老者见此人毫不怀疑就信了自己的话,面上顿时隐约多了几分自得,下一刻却再度装模作样起来,一挥手冷声吩咐道:“现下情形如此紧张,责罚就先行欠着,留着你有用之身,为长老我戴罪立功,你意下如何?”
青衫弟子听了这话,先是忍不住怔愣一瞬,仿佛不能明白为何不责罚,片刻后看到老者沉下脸色,却立刻惊慌的点头应了: “全听长老吩咐!”
老者见他还算识相,脑子也好似不大好使,正是好利用的对象,眸底顿时多出满意之色,青衫弟子的修为他看的清楚,不过是个筑基大圆满的修士,一根手指都能轻易拧死他,只是因为身负杂灵根容易在灵力暴动时隐藏,若不是老者自己也是杂灵根资质,还当真如同其他长老一般,不能发现灌木中还隐藏有人——想到此处,老者也就放心从储物戒中拿出一块阵盘,抬手朝他扔了过去。

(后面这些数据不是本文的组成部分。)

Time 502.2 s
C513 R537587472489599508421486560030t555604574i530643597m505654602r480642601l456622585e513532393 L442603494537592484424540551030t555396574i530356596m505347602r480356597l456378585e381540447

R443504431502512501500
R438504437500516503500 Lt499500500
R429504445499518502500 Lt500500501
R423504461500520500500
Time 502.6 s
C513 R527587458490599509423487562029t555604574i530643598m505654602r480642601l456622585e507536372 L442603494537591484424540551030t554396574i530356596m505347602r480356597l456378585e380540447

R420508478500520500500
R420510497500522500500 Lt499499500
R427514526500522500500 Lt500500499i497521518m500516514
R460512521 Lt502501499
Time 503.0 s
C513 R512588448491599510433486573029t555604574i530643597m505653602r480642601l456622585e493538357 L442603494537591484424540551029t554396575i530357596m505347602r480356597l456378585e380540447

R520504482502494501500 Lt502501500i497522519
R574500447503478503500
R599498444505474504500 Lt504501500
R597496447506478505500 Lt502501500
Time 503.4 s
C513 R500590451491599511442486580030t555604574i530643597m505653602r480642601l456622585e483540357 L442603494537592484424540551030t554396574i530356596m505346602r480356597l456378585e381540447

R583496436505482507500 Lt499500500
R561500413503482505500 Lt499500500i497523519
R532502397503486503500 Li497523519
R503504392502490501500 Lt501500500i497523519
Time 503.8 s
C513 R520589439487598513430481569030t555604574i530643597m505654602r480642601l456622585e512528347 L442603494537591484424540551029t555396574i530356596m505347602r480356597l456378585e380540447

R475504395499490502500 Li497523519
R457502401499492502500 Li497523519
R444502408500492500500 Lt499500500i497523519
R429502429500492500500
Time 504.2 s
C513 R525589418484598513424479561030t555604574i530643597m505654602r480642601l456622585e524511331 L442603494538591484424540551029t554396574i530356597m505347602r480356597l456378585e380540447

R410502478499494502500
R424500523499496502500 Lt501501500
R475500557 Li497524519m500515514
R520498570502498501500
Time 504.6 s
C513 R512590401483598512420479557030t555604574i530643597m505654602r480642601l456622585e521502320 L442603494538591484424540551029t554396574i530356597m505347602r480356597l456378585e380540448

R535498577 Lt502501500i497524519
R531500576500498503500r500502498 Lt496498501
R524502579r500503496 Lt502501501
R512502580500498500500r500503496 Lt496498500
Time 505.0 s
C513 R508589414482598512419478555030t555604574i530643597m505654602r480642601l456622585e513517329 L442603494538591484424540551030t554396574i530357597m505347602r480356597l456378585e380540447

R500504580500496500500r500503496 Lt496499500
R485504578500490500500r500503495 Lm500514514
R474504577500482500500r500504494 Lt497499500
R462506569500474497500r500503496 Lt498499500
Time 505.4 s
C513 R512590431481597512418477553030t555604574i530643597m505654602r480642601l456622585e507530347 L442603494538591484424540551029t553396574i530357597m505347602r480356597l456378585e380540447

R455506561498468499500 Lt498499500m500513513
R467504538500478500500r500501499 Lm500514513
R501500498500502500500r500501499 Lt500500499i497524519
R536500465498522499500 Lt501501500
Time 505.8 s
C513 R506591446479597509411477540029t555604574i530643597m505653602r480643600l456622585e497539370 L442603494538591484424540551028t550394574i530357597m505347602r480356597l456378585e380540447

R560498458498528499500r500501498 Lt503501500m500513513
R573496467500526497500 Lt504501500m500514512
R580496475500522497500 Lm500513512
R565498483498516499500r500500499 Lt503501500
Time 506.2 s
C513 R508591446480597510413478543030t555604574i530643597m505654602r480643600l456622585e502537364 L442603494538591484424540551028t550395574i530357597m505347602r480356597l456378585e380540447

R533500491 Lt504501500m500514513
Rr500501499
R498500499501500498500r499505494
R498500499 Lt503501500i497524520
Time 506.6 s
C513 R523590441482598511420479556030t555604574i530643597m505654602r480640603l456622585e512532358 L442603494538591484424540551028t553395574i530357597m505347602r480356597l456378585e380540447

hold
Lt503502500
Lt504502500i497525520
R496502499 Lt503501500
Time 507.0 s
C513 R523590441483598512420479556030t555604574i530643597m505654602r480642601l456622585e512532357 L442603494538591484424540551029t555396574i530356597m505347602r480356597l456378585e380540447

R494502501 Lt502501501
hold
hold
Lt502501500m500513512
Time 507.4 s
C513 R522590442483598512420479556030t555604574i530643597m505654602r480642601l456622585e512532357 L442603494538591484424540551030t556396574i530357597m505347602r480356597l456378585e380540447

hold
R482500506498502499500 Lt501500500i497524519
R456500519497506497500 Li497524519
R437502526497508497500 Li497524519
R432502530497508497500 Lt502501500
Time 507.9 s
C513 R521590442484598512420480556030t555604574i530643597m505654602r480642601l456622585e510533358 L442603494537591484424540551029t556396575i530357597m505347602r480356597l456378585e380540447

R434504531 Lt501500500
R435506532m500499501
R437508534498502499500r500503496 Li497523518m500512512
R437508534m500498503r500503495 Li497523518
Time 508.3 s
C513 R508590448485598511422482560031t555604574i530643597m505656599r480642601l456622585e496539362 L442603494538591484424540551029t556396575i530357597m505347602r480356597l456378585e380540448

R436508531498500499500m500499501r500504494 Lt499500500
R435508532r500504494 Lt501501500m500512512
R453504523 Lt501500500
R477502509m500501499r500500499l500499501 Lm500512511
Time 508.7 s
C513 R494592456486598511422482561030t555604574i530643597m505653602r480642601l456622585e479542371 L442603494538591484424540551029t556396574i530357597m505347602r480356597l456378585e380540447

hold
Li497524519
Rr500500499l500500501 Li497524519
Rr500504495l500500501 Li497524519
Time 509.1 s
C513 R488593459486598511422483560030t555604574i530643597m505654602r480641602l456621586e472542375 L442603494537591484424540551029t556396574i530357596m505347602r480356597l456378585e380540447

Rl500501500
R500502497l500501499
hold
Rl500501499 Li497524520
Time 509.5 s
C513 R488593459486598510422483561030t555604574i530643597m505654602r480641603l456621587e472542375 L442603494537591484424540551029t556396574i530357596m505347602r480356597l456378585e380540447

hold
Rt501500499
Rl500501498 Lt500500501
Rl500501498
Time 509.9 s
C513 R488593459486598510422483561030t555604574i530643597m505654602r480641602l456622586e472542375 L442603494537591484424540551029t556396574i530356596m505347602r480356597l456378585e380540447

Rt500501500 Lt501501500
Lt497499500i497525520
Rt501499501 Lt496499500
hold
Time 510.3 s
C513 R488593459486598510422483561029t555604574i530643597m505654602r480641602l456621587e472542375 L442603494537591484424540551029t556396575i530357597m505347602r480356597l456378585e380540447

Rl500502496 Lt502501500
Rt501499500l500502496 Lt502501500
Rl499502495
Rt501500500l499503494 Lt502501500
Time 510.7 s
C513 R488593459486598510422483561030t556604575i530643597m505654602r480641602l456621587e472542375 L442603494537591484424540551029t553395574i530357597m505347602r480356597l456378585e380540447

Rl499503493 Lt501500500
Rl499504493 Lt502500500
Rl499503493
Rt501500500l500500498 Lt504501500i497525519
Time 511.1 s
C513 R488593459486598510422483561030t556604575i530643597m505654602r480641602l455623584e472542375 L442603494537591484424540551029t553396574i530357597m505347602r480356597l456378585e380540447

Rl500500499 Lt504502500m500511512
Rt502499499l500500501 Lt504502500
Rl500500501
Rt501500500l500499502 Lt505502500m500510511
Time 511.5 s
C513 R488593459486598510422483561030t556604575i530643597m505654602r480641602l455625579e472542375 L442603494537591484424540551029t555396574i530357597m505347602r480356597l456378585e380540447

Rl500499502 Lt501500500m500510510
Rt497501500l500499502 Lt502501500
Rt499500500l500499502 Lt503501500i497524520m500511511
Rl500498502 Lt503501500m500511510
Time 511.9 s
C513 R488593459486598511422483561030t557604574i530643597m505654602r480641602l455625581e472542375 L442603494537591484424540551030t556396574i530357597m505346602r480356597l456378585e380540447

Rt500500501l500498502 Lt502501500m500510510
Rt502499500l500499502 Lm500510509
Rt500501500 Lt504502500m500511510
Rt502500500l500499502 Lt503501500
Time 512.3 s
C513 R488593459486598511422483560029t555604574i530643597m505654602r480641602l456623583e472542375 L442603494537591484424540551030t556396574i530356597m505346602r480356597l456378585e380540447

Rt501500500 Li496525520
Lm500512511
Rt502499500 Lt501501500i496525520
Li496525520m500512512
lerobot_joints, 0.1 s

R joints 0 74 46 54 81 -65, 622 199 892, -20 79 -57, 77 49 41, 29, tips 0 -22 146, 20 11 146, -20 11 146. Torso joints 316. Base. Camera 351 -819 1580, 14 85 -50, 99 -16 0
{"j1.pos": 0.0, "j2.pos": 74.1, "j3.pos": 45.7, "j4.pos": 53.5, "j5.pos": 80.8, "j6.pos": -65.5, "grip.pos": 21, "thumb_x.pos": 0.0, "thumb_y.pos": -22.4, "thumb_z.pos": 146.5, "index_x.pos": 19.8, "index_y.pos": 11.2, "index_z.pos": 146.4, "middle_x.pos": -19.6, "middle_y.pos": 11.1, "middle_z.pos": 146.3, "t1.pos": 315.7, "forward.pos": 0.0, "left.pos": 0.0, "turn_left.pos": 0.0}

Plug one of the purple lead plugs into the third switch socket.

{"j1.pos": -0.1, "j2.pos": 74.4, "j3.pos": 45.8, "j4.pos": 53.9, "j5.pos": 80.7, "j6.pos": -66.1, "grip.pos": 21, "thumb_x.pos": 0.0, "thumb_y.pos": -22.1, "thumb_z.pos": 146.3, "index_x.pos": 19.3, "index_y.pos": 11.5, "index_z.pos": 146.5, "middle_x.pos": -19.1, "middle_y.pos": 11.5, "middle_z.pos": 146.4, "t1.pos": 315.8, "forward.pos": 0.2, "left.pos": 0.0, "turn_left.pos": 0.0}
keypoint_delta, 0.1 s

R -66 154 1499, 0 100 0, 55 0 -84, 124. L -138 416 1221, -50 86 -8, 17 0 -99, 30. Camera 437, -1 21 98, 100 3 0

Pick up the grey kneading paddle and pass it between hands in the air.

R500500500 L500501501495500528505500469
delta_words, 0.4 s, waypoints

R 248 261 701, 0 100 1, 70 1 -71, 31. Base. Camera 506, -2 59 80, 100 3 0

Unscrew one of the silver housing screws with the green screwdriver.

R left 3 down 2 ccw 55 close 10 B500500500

“好,你拿着这个朝指针的方向前去,老夫会在你身前行走,为你打通路上障碍,如今禁地灵力暴动,你不可随意乱走,倘若那指针快速轮转你就立即停下,隐藏在附近的树丛中,到时候老夫吩咐你什么,你就立刻去做!”
青衫修士手忙脚乱的接了那阵盘,小心翼翼的捧住看了半晌之后,忙连连点头应道:“弟子听命!”
老者见他粗笨的模样,心底虽有些厌恶他蠢,到底还是更放心此人老实,摆了摆手示意他可以离开了。
“快去吧。”
青衫修士不敢怠慢,捧着那阵盘像宝贝似护着,低头小心看了一眼就顺着方向跑了过去,老者则紧盯着那个背影,直到再也瞧不见什么踪迹了,方才挥袖抹掉了此处痕迹,朝不远处的禁碑望了一眼,身形化为流光朝着禁地中央而去。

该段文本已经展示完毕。